The original comment (block quoted below) was true back in the day, but less true now.  People are more inclined to argue about "what kind of rogue?" or "how many rogues?" rather than "why a rogue?"; it pleases me to see that change, as I'm sure it pleases other rogue fans.  

We rogue players rarely have the opportunity to see others of our class in action; groups tend to have a dislike for the class, regarding them as a necessary evil, so we usually operate without observing our own kind, leaving us without that necessary feedback that lets us know how we stack up against others of the class, borrow tricks, and improve. We all tend to regard ourselves as the best in the class, likely because we rarely get to see each other in action; it is on that note that I hope my hubris in attempting to post a general guide on the most complex, interesting, and misunderstood class in the game is forgiven.

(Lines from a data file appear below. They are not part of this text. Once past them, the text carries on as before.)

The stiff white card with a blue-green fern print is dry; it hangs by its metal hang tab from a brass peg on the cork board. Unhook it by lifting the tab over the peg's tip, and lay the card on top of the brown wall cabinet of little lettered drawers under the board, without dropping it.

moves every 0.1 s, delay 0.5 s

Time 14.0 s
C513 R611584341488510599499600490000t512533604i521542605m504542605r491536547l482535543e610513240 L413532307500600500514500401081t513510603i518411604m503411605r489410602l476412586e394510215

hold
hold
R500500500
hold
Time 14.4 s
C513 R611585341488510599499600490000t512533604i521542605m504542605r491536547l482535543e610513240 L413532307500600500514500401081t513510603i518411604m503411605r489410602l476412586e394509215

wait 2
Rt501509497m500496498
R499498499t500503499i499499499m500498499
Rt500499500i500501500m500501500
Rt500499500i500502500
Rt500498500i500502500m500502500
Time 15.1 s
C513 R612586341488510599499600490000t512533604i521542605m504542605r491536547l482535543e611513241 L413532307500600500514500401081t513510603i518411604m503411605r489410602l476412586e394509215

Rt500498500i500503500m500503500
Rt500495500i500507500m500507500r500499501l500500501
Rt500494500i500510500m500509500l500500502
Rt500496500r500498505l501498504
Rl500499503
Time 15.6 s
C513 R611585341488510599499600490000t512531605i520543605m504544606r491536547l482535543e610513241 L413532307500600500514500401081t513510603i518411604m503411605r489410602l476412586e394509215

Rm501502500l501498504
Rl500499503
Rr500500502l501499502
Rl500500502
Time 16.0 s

"We still tend to be heavy on the ego, though, as rogue players.  Some things never change. ;)" - Brenna Wavekin


Not everyone agrees even on core class attributes; you will find some fairly heated debates between the writers of and commenters on the various guides, threads, blogs ... pretty much every information source out there.  

In short, I recommend reading to understand how things work (and where they don't) rather than adopting any particular build or strategy blindly. 

Presented in no particular order:


The game changes very quickly, and much advice depends on the gear you have available, your level range, and your goals.  Advice on self-sufficiency, for instance, means nothing if you're always in a static group.  Discussions on pugging mid-level content are generally irrelevant if you're only running end-game raids. And then there's TR chains, specific raid advice, gear-set combinations ... ad nauseum.

Take everything with a healthy helping of salt, try to understand the authors' points, where they apply and where they don't.

And, of course, the first essential work on the subject of rogue skills:

  • Is my <insert rogue skill> high enough? by cforce
  • Is my <insert rogue skill> high enough? *New* by Impaqt
  • Read the Compendium entry.


Philosophy

As a rogue, my job is not to locate and disable traps. As a rogue, my job is to get the party through a quest as efficiently as possible. Most of the time, this means killing monsters, so having a way to kill whatever monsters I’m questing against is paramount. If there are traps and locks in the quest, I’m expected to be able to handle them, as these are core talents of the class, but if the party chooses to run through or ignore them, then I do the same. If I keep up my magical devices training, I can serve as an emergency healer, a rezzer, and a general utility gadget mage. Finally, because of the pool of skills at my disposal, I present the group with a variety of tactical options that may allow them to bypass combat altogether.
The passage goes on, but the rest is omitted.